I feel like I'm trying to figure it out.
In the meantime, I did say I'd try to post messages with a more positive slant to them, so here's one:
Happiness is... the kindness of a stranger.
Today I stopped at the grocery store for a few items, and while I was bagging some onions, my scarf got caught on the edge of the bin and knocked a few onions off the stand, sending them rolling across the floor. I made some sort of noise of surprise and mild annoyance, and bent down to pick up the small mess. Another customer walking by joked about how that's happened to her too and very kindly helped me retrieve the runaway onions from the floor.
It's so silly, because it's such a simple moment. But more and more it seems people get caught up in their own worlds (see above commentary about my own 'stuck' life right now, LOL) and they stop paying attention to one another out there in the day-to-day environment. That woman could have walked right on by with her cart and left me to take care of the issue myself. It was only about 2 or 3 onions, no big deal, really. I was perfectly capable of dealing with it, but instead she took time to help me out. In doing so, her friendly remarks and generosity in the moment really stuck with me the rest of this day.

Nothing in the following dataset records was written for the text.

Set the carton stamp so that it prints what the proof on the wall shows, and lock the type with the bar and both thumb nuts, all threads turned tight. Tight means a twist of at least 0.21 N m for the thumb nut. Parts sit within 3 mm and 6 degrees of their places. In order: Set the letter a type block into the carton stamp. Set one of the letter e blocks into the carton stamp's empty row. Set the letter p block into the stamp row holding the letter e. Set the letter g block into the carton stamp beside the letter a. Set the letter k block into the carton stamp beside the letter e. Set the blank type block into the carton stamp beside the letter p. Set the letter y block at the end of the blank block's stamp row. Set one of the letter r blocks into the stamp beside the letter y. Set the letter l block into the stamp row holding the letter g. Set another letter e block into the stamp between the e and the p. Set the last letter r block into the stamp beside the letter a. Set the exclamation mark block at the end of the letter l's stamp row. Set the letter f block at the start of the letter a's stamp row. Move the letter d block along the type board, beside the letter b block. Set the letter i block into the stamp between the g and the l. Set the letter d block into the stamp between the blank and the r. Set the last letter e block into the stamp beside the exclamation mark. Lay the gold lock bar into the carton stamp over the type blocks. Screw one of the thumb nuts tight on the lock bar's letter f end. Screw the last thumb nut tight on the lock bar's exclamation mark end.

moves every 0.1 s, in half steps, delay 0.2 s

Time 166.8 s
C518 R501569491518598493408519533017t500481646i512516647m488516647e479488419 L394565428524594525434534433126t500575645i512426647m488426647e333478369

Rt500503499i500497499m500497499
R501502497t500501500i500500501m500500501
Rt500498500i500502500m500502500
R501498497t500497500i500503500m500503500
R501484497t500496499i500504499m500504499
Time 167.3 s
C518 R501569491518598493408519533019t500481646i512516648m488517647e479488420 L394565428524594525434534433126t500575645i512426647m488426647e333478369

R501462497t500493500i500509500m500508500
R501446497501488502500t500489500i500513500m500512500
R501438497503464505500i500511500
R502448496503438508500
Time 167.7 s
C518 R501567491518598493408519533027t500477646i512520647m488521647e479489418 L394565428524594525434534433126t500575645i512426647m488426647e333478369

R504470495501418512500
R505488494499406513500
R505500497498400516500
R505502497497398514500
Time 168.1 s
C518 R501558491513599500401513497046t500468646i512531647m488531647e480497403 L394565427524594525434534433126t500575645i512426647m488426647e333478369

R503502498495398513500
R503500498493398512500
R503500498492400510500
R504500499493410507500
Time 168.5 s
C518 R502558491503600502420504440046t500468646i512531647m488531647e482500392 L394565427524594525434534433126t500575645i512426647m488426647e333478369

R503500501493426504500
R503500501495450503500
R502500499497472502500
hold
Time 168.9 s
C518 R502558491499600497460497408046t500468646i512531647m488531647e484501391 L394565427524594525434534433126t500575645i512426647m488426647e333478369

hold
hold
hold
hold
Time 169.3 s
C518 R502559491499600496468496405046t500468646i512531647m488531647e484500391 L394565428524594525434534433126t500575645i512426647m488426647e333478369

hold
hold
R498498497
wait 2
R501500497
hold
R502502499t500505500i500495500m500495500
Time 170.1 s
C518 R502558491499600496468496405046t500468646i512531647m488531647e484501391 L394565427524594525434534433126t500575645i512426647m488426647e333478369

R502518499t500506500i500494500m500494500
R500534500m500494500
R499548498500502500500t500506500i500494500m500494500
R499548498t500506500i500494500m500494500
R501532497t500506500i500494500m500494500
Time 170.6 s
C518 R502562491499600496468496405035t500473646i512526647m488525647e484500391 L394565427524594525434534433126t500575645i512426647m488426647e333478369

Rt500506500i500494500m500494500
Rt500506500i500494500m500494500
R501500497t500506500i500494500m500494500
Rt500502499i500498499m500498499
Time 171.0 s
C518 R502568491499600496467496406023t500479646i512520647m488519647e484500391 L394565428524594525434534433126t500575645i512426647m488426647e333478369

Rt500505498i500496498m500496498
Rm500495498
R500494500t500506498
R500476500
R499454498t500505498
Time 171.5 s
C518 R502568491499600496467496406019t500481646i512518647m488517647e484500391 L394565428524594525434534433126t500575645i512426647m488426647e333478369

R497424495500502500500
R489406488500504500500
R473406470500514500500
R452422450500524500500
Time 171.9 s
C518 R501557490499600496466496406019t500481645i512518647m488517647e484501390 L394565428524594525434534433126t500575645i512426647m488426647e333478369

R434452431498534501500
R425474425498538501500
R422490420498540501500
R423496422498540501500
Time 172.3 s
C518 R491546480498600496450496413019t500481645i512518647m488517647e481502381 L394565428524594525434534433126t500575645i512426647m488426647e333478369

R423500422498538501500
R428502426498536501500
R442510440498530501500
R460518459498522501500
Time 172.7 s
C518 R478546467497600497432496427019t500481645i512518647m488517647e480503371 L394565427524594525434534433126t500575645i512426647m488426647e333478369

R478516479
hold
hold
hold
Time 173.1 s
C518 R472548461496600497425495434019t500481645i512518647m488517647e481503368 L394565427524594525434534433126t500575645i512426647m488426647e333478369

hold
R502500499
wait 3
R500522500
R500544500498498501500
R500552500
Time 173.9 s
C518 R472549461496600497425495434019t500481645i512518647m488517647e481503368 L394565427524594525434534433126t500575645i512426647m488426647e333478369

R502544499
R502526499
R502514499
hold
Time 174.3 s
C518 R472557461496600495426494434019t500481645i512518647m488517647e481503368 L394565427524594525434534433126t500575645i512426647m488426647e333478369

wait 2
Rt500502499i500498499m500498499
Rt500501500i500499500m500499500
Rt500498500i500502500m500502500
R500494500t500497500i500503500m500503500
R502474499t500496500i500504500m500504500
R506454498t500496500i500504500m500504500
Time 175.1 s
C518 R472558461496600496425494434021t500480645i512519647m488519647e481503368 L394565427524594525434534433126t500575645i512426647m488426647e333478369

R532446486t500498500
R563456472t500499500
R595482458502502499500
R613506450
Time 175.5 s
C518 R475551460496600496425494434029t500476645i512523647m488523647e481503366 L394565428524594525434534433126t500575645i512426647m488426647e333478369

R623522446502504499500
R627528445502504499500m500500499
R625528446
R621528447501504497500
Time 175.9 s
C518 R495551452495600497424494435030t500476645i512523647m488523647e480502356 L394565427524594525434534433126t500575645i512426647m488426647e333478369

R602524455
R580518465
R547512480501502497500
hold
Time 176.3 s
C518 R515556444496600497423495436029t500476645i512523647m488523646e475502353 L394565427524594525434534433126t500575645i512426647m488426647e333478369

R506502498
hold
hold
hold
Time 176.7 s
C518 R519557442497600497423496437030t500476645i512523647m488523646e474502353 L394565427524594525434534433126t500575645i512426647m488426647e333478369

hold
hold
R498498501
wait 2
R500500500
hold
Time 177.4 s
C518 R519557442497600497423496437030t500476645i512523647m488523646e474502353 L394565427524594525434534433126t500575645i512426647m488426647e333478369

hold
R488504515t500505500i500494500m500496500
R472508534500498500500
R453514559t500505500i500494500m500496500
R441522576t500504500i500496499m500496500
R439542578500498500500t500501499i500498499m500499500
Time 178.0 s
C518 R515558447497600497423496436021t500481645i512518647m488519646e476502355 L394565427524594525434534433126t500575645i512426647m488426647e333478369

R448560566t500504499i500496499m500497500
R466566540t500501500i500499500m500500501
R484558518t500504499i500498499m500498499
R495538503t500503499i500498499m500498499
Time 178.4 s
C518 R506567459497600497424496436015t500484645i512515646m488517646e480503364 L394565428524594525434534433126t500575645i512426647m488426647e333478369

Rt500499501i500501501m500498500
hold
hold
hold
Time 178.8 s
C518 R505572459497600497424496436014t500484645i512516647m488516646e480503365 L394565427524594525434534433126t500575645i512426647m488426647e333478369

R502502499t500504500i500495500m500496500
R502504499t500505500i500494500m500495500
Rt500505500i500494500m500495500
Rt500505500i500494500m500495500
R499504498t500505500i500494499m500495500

So, thank you, Kind Stranger. You brightened my day. I hope someone does the same for you.
no subject
Date: 2014-04-06 03:43 am (UTC)It was really sweet of the lady to stop and help. Always a good reminder that people are not so bad. :)
no subject
Date: 2014-04-10 02:06 pm (UTC)no subject
Date: 2014-04-06 09:00 pm (UTC)Maybe that's part of the answer? I often don't have time, so I've had to learn to stop and think before automatically replying "Sorry, I don't have time to have dinner/go to the theater/movies etc." This may only be true for me, but even if I've deliberately left time free on the weekend when I really want to read/watch something as work takes up a lot of time and energy during the week, I still find myself aimlessly moving about the house instead of sitting down to do what I planned. I still do things like phoning friends,challenging myself on some Pilate exercise like the plank or tidying up. It's not procrastinating as I really want to read or watch the next episode, but someone told me the brain needs to rest and recover. Maybe that's what you're doing but because you've been busy for so long it's taking you longer to recover and to "re-adapt"?
ITA on the kindness of strangers. I slipped on an icy patch the other morning, nothing dramatic and no serious injury. Had barely hit the ground and there was an outstretched hand helping me up. It turned the whole thing into being about the kindness of a stranger instead of slipping and bruises.
no subject
Date: 2014-04-07 05:25 am (UTC)In your case, I'd say to kind of... force yourself (that probably sounds too strong) to slow down a bit, or even narrow your focus. Anything is easier to do for yourself once you make it some sort of a routine (even leisure activities like reading and relaxing!). It's a strange thing to recognize, but I have discovered it to be true. Probably because sometimes it's far too easy for me to fall out of the good habits (taking time for myself, getting outside on days off, doing the occasional little fun thing) and into the bad ones (stressing in myriad ways, the list goes on and on...).
I like your positive note. It's actually become one of my favorite little things about Los Angeles. Everyone assumes San Diego is super laid-back and everyone is open and friendly there, but the reality is it's actually a weirdly conservative, spread out, standoffish city. Meanwhile, in LA, where people assume it's intimidating and hyper-busy and full of crazy and/or violent people, I'm constantly surprised by how open and friendly people are here, to a huge degree. I really like it.